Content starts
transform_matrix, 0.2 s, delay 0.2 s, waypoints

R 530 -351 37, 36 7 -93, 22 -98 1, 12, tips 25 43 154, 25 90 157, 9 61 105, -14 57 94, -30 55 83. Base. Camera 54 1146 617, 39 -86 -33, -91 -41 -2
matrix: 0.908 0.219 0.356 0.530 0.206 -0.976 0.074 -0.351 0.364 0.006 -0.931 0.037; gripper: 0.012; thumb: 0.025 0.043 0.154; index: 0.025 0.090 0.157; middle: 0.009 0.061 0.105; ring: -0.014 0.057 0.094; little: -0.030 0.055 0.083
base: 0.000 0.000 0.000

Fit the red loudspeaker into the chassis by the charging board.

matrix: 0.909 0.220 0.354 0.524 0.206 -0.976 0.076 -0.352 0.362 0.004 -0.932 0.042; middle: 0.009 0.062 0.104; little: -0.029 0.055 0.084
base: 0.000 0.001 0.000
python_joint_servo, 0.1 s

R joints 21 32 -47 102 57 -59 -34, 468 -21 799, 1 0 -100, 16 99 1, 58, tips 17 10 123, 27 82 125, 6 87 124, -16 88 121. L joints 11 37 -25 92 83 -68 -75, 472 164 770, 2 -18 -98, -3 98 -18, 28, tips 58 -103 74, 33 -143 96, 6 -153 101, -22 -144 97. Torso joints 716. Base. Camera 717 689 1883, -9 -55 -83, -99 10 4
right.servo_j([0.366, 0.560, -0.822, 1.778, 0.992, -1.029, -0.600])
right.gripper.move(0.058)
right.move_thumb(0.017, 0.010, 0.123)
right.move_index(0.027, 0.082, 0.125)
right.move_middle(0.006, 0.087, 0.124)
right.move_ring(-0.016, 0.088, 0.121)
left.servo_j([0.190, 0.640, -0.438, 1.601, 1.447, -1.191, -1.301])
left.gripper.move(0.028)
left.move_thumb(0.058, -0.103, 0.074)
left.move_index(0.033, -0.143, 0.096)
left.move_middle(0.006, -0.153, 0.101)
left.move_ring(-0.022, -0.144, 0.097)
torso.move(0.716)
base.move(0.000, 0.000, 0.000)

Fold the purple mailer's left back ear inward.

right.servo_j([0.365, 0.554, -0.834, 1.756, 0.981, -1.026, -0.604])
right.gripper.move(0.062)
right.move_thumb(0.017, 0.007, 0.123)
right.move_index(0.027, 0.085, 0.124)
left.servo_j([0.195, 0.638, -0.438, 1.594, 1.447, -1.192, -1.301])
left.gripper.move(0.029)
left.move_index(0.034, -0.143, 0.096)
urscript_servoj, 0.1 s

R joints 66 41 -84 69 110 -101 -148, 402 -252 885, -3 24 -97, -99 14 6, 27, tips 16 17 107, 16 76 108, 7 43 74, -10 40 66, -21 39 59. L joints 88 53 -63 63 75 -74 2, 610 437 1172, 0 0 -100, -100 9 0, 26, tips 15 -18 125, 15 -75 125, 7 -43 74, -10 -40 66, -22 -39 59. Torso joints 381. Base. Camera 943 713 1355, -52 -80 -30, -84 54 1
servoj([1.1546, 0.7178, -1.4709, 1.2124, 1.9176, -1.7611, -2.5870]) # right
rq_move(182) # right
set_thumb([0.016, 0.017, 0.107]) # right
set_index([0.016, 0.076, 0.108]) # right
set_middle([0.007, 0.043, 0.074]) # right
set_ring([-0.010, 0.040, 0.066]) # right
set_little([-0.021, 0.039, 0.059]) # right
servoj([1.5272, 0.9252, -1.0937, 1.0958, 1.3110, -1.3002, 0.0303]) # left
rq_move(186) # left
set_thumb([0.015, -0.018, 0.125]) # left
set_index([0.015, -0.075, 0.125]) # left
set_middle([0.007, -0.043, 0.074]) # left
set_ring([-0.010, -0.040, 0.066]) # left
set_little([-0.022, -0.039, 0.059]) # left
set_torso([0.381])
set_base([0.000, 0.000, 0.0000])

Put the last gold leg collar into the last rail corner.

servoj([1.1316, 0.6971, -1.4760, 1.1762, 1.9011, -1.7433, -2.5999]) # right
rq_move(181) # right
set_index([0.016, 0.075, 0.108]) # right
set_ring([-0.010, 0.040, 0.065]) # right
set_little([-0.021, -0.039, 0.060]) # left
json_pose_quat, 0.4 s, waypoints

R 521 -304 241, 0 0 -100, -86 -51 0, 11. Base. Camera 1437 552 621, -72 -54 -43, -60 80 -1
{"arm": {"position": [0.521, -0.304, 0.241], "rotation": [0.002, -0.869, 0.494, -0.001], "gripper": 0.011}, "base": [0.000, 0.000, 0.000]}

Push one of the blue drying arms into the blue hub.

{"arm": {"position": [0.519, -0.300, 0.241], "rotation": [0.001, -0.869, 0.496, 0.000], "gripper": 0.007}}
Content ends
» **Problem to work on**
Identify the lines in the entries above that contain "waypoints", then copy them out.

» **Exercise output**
transform_matrix, 0.2 s, delay 0.2 s, waypoints
json_pose_quat, 0.4 s, waypoints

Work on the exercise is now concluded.